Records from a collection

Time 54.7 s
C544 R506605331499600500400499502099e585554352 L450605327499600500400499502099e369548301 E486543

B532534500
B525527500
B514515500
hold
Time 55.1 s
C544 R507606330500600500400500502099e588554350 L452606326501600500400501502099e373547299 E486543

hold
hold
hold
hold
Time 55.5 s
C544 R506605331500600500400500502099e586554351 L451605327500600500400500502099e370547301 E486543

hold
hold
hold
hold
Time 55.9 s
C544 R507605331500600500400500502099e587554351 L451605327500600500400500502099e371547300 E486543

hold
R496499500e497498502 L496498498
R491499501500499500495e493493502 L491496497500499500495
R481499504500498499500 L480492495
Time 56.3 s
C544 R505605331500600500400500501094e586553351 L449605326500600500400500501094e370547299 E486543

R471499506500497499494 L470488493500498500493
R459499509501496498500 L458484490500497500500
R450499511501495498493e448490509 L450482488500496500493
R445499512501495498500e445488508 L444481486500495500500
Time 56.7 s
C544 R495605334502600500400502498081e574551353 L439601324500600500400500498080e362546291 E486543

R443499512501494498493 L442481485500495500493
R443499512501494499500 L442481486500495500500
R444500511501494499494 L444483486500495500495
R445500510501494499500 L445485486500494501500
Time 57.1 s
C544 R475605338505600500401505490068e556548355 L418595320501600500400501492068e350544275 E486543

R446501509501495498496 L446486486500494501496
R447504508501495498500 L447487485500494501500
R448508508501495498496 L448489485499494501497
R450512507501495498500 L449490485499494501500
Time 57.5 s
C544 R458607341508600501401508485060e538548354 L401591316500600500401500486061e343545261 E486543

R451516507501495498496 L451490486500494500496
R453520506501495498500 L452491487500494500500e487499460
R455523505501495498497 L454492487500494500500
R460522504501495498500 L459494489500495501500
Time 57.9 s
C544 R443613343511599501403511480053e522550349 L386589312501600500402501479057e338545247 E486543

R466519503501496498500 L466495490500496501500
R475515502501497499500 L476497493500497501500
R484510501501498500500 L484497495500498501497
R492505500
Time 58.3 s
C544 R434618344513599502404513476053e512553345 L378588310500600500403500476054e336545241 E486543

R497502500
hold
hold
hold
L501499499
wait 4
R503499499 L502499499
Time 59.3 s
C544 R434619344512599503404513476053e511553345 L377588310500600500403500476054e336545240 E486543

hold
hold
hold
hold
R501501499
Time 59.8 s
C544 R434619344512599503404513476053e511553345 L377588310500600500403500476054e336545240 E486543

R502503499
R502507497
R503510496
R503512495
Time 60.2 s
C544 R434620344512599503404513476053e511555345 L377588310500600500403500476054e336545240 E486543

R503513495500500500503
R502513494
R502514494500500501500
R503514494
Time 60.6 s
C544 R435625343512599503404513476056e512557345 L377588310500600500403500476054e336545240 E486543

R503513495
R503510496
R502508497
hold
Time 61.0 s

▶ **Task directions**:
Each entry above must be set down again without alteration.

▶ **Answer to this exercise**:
Time 54.7 s
C544 R506605331499600500400499502099e585554352 L450605327499600500400499502099e369548301 E486543

B532534500
B525527500
B514515500
hold
Time 55.1 s
C544 R507606330500600500400500502099e588554350 L452606326501600500400501502099e373547299 E486543

hold
hold
hold
hold
Time 55.5 s
C544 R506605331500600500400500502099e586554351 L451605327500600500400500502099e370547301 E486543

hold
hold
hold
hold
Time 55.9 s
C544 R507605331500600500400500502099e587554351 L451605327500600500400500502099e371547300 E486543

hold
R496499500e497498502 L496498498
R491499501500499500495e493493502 L491496497500499500495
R481499504500498499500 L480492495
Time 56.3 s
C544 R505605331500600500400500501094e586553351 L449605326500600500400500501094e370547299 E486543

R471499506500497499494 L470488493500498500493
R459499509501496498500 L458484490500497500500
R450499511501495498493e448490509 L450482488500496500493
R445499512501495498500e445488508 L444481486500495500500
Time 56.7 s
C544 R495605334502600500400502498081e574551353 L439601324500600500400500498080e362546291 E486543

R443499512501494498493 L442481485500495500493
R443499512501494499500 L442481486500495500500
R444500511501494499494 L444483486500495500495
R445500510501494499500 L445485486500494501500
Time 57.1 s
C544 R475605338505600500401505490068e556548355 L418595320501600500400501492068e350544275 E486543

R446501509501495498496 L446486486500494501496
R447504508501495498500 L447487485500494501500
R448508508501495498496 L448489485499494501497
R450512507501495498500 L449490485499494501500
Time 57.5 s
C544 R458607341508600501401508485060e538548354 L401591316500600500401500486061e343545261 E486543

R451516507501495498496 L451490486500494500496
R453520506501495498500 L452491487500494500500e487499460
R455523505501495498497 L454492487500494500500
R460522504501495498500 L459494489500495501500
Time 57.9 s
C544 R443613343511599501403511480053e522550349 L386589312501600500402501479057e338545247 E486543

R466519503501496498500 L466495490500496501500
R475515502501497499500 L476497493500497501500
R484510501501498500500 L484497495500498501497
R492505500
Time 58.3 s
C544 R434618344513599502404513476053e512553345 L378588310500600500403500476054e336545241 E486543

R497502500
hold
hold
hold
L501499499
wait 4
R503499499 L502499499
Time 59.3 s
C544 R434619344512599503404513476053e511553345 L377588310500600500403500476054e336545240 E486543

hold
hold
hold
hold
R501501499
Time 59.8 s
C544 R434619344512599503404513476053e511553345 L377588310500600500403500476054e336545240 E486543

R502503499
R502507497
R503510496
R503512495
Time 60.2 s
C544 R434620344512599503404513476053e511555345 L377588310500600500403500476054e336545240 E486543

R503513495500500500503
R502513494
R502514494500500501500
R503514494
Time 60.6 s
C544 R435625343512599503404513476056e512557345 L377588310500600500403500476054e336545240 E486543

R503513495
R503510496
R502508497
hold
Time 61.0 s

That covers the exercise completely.